Karl (profile) says:

Re: Re: Easier to address specific issues first

Probably the things you’re talking about won’t be allowed in this case. European law is different from American and English copyright law, and is partially based on moral law. Moral law says the author/artist has the ultimate decision on what to do with his or her works, even if they don’t hold the copyright on it.

So, if someone publishes something anonymously, it’s against EU law to reveal their name against their will. And if the author doesn’t want their work published, you can’t publish it.

This only lasts for the life of the author, however.

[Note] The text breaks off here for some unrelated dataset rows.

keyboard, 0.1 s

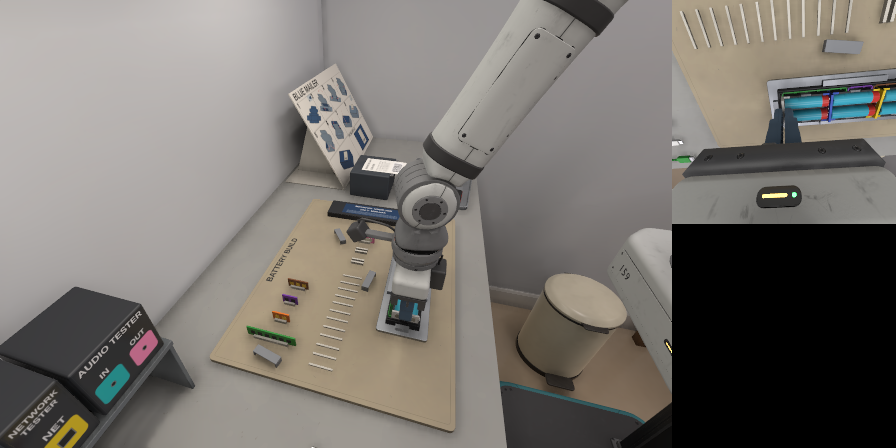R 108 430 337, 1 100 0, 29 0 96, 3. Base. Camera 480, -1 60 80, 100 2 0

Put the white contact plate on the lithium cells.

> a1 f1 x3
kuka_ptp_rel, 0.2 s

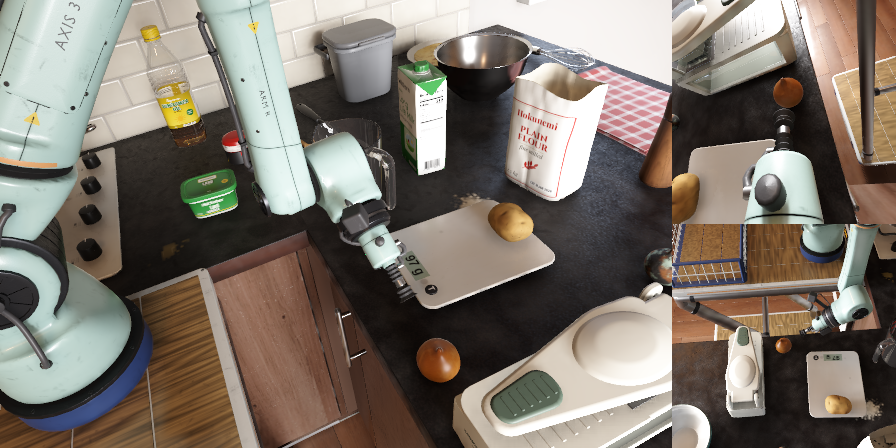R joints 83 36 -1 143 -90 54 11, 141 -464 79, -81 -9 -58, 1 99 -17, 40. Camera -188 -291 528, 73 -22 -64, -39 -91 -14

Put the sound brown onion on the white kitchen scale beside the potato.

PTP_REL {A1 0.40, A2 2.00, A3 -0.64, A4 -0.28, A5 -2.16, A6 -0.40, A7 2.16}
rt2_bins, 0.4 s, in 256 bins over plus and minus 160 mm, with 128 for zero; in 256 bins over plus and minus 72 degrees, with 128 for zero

Suzanne Lainson (profile) says:

Hard to push through

I was suggesting that if you wanted changes in copyright laws, it would be best to start with some specific uses that can be well-defined.

My guess is that if you actually started out with, “Once you post it, say it, or write it down, you lose control over it,” you’d find it very hard to get popular support, even among average people. It would be very easy to spin it this way: “Big companies and the government will come and take your ideas and make money from them and give you nothing.” I think the pro-copyright folks could generate a degree of paranoia in people similar to what has been done with any suggested changes in health care.

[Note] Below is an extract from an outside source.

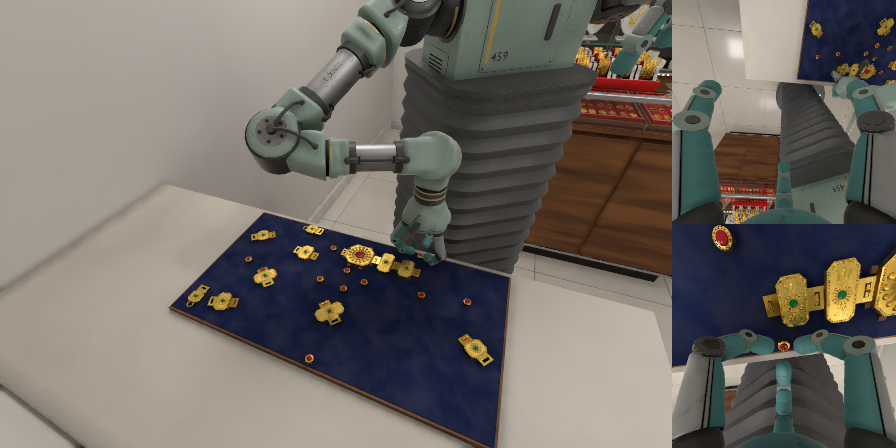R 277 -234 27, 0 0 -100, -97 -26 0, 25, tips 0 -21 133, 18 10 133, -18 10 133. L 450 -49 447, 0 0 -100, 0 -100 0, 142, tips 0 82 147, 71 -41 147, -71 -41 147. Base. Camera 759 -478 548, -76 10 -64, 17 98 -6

I’m just being pragmatic. Saying that once anyone else hears it or sees it, what you have said or created enters into public domain will not likely win you anti-copyright supporters, even if you think it’s better for society as a whole.

Anonymous Coward says:

Re: Hard to push through

“”Once you post it, say it, or write it down, you lose control over it,” you’d find it very hard to get popular support, even among average people.”

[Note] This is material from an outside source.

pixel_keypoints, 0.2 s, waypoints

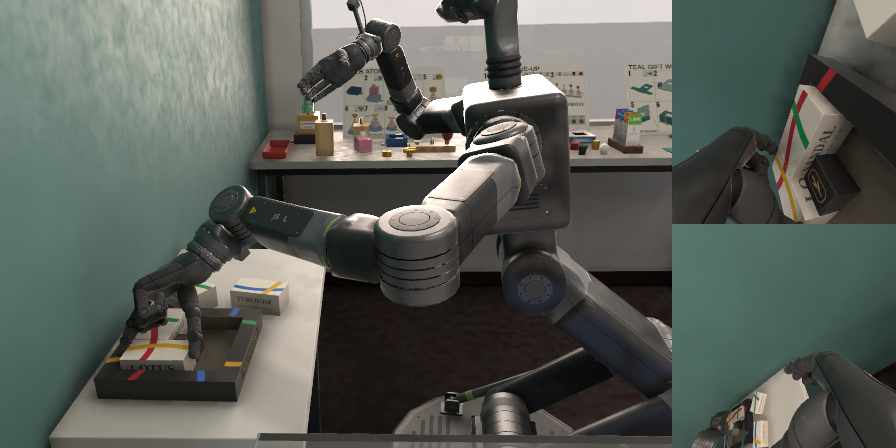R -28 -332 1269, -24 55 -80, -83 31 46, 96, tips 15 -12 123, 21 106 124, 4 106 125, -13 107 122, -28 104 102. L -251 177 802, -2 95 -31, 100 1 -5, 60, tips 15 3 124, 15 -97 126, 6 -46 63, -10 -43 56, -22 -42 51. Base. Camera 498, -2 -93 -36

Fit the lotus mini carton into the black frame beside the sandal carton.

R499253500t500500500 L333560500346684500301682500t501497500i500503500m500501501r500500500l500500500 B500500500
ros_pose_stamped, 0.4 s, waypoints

Even if I would find it hard for the average person to agree, which neither of us know if this is the case or not, I will not compromise what I believe just because others won’t agree. They can use reason, logic, and evidence to try and change what I believe, but merely disagreeing with me isn’t good enough. I will try and convince others with reason and logic regardless of how you think others think. I’ll let them decide what to think on their own.

Also, what I said was that if you write it down and you show it to someone under the agreement that they won’t redistribute it and they break that agreement, then you only get to sue that one person who initially broke that agreement for damages. Others who continue to redistribute it made no such agreement and shouldn’t be punished. It’s ridiculous to waste precious legal resources and privacy and property invasions, technology and free speech restrictions, and all the effort required to go after those who didn’t agree to such agreements and continue to redistribute a work.

Mike Linksvayer (profile) says:

evidence awaits discovery

Part of the problem we have with copyright laws today is that there is so little evidence on the actual impact of stronger or weaker copyright laws. It’s an area that needs more widespread experimentation with very different models (or no copyright at all) to see what really happens so that there is real evidence.

Amen, but I wonder if the seeming lack of evidence isn’t as much due to lack of looking by researchers as it is lack of policy diversity in the world.

Obvious places to look for the impact of different policies include different copyright lengths, exceptions, DMCA-like laws, levels of enforcement of all of these, and especially dates of implementation for each.

There’s been lots more policy variation over the ~300 year history of copyright, the impacts of which could be studied.

Public licenses have also introduced variation in levels of copyright restriction that ought be ripe for finding evidence.

Just be sure to evaluate costs as well as benefits — concentrated and diffuse.